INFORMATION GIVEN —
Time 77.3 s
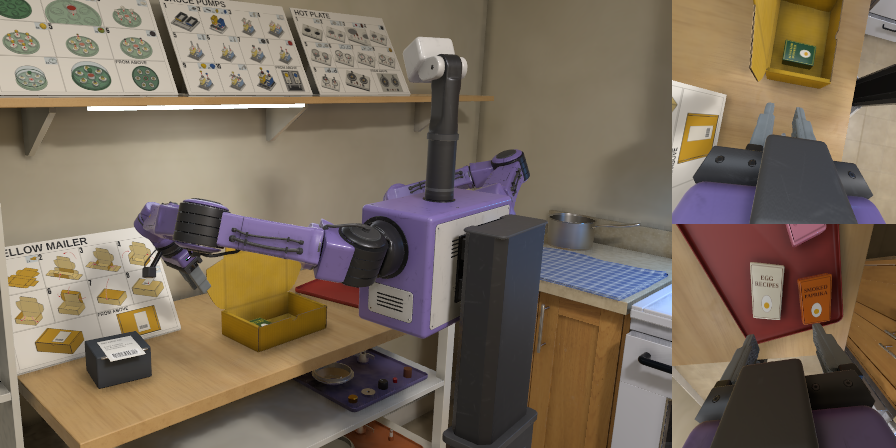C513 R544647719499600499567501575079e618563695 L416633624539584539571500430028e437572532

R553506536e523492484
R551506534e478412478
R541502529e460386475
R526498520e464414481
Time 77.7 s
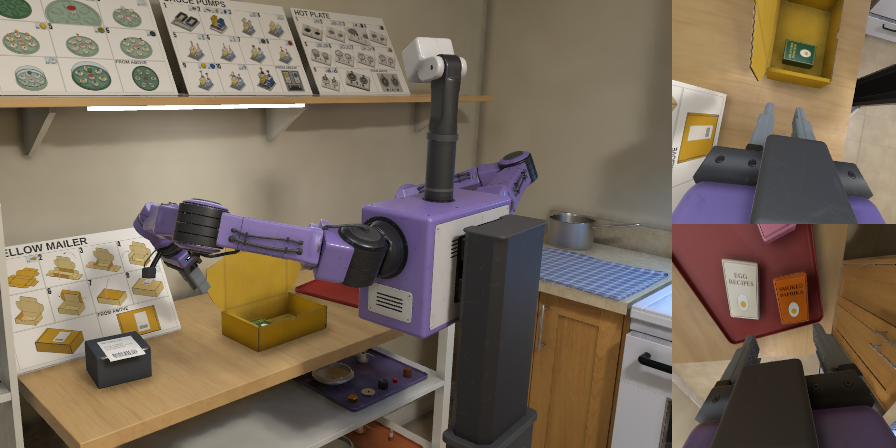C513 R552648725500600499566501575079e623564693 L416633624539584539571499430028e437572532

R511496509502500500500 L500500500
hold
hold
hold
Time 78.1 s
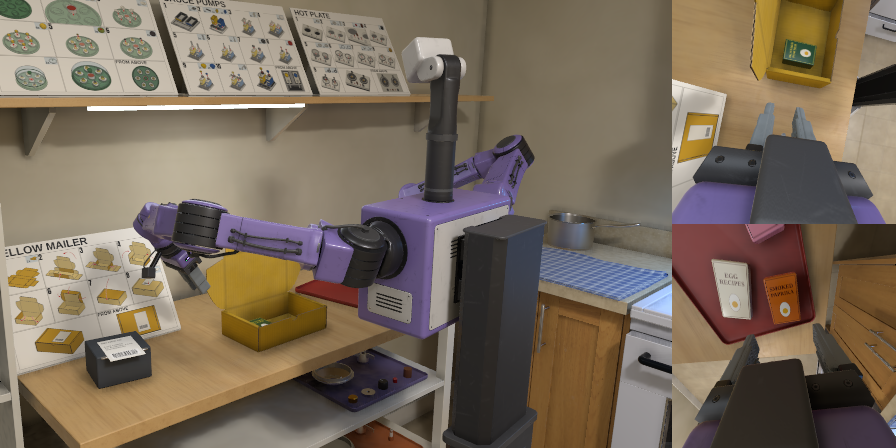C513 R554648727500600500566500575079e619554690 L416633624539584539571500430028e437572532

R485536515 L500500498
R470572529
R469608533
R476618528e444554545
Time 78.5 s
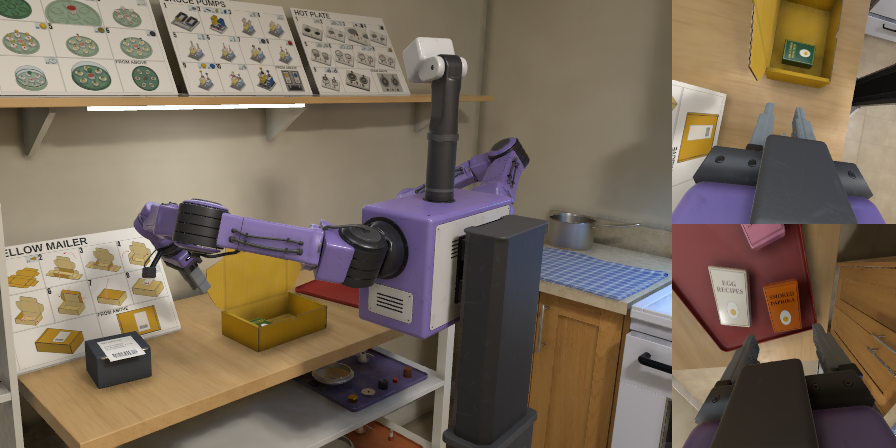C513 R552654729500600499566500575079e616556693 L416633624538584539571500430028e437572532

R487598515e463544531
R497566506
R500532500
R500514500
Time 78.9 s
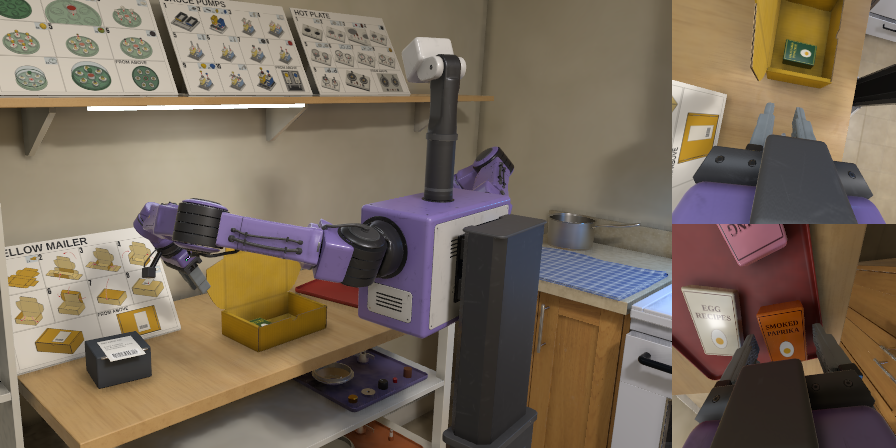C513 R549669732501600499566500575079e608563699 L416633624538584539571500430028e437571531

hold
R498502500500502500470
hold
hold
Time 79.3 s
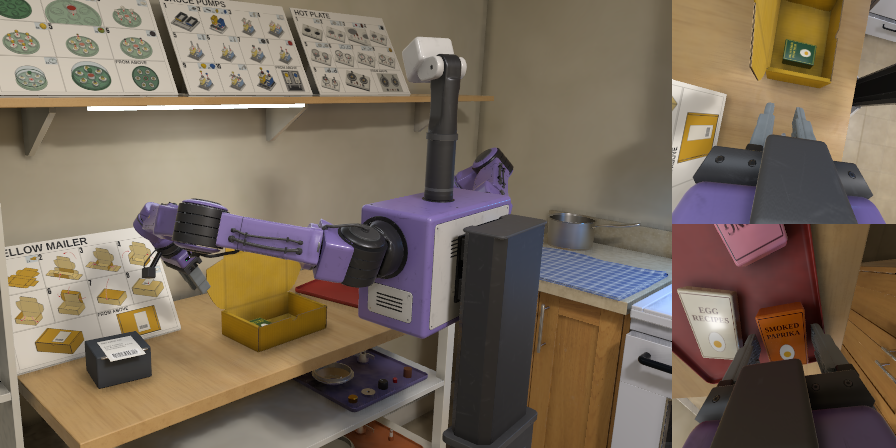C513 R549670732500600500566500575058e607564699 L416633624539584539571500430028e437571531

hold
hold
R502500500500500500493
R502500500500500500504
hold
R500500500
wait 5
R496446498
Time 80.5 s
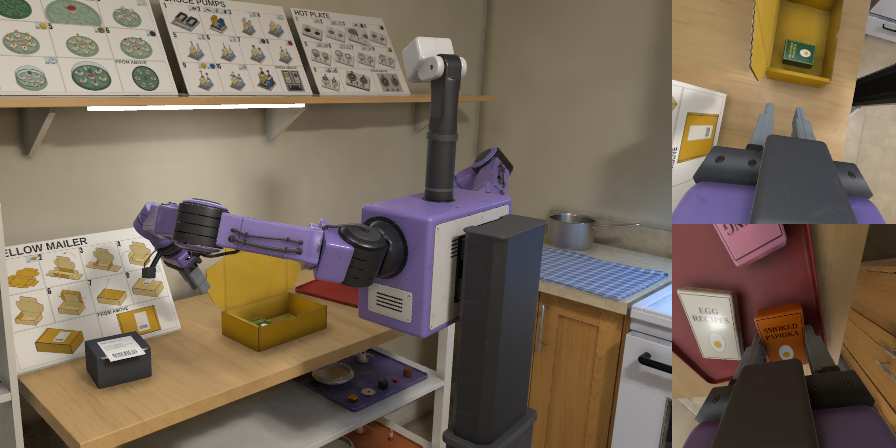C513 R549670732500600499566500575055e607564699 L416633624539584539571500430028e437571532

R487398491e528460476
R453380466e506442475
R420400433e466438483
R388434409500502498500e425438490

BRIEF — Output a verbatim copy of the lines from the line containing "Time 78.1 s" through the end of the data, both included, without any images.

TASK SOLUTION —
Time 78.1 s
C513 R554648727500600500566500575079e619554690 L416633624539584539571500430028e437572532

R485536515 L500500498
R470572529
R469608533
R476618528e444554545
Time 78.5 s
C513 R552654729500600499566500575079e616556693 L416633624538584539571500430028e437572532

R487598515e463544531
R497566506
R500532500
R500514500
Time 78.9 s
C513 R549669732501600499566500575079e608563699 L416633624538584539571500430028e437571531

hold
R498502500500502500470
hold
hold
Time 79.3 s
C513 R549670732500600500566500575058e607564699 L416633624539584539571500430028e437571531

hold
hold
R502500500500500500493
R502500500500500500504
hold
R500500500
wait 5
R496446498
Time 80.5 s
C513 R549670732500600499566500575055e607564699 L416633624539584539571500430028e437571532

R487398491e528460476
R453380466e506442475
R420400433e466438483
R388434409500502498500e425438490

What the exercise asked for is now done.